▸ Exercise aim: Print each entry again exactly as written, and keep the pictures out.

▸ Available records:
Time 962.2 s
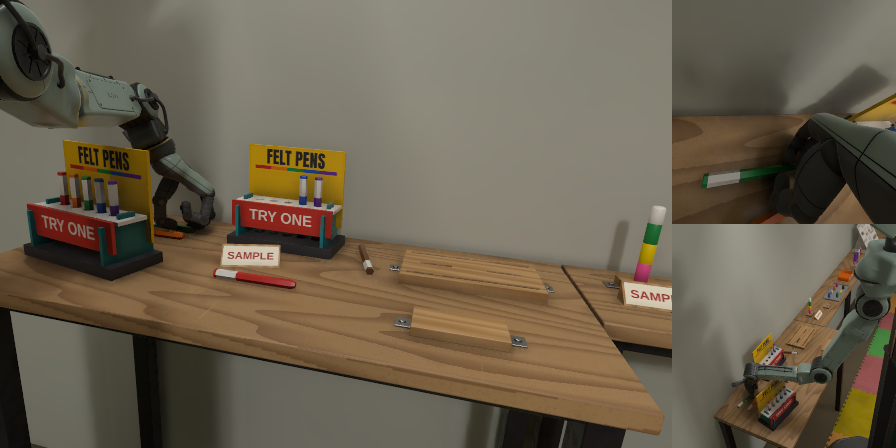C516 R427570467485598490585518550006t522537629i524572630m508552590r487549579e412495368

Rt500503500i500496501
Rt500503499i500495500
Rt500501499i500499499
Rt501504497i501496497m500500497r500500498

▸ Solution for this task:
Time 962.2 s
C516 R427570467485598490585518550006t522537629i524572630m508552590r487549579e412495368

Rt500503500i500496501
Rt500503499i500495500
Rt500501499i500499499
Rt501504497i501496497m500500497r500500498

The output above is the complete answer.